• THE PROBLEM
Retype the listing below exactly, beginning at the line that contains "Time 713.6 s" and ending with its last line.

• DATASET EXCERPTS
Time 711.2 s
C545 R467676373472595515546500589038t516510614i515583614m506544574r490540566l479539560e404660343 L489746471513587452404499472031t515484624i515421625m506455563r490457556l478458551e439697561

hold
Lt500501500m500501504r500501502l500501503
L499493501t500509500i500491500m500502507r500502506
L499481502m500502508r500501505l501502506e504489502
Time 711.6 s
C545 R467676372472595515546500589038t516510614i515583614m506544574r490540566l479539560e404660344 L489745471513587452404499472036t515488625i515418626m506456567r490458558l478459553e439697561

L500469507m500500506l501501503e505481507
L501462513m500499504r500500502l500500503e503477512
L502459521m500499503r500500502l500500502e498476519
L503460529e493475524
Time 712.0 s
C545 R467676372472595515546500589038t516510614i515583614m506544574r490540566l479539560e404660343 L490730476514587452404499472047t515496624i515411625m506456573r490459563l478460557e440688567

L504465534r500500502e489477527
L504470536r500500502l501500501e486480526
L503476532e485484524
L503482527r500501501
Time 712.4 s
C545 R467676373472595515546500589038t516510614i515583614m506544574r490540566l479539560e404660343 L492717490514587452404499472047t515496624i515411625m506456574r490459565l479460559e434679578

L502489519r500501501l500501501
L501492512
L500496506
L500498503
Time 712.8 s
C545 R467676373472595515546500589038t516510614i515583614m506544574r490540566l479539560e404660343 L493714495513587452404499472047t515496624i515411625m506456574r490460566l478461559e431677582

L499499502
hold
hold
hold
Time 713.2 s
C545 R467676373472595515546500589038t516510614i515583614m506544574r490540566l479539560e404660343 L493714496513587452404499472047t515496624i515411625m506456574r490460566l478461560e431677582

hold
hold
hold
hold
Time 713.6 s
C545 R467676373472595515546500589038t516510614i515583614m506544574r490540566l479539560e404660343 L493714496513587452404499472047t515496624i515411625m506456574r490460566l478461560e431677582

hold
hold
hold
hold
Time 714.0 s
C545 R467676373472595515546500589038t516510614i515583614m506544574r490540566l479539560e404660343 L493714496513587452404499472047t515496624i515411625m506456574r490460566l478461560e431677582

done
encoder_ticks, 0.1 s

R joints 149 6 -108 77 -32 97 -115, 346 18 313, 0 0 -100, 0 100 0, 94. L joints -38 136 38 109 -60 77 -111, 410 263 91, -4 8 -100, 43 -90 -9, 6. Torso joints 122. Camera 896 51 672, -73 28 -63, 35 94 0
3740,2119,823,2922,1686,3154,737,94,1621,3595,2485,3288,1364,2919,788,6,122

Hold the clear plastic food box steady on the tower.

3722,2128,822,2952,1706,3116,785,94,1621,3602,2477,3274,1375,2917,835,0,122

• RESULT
Time 713.6 s
C545 R467676373472595515546500589038t516510614i515583614m506544574r490540566l479539560e404660343 L493714496513587452404499472047t515496624i515411625m506456574r490460566l478461560e431677582

hold
hold
hold
hold
Time 714.0 s
C545 R467676373472595515546500589038t516510614i515583614m506544574r490540566l479539560e404660343 L493714496513587452404499472047t515496624i515411625m506456574r490460566l478461560e431677582

done
encoder_ticks, 0.1 s

R joints 149 6 -108 77 -32 97 -115, 346 18 313, 0 0 -100, 0 100 0, 94. L joints -38 136 38 109 -60 77 -111, 410 263 91, -4 8 -100, 43 -90 -9, 6. Torso joints 122. Camera 896 51 672, -73 28 -63, 35 94 0
3740,2119,823,2922,1686,3154,737,94,1621,3595,2485,3288,1364,2919,788,6,122

Hold the clear plastic food box steady on the tower.

3722,2128,822,2952,1706,3116,785,94,1621,3602,2477,3274,1375,2917,835,0,122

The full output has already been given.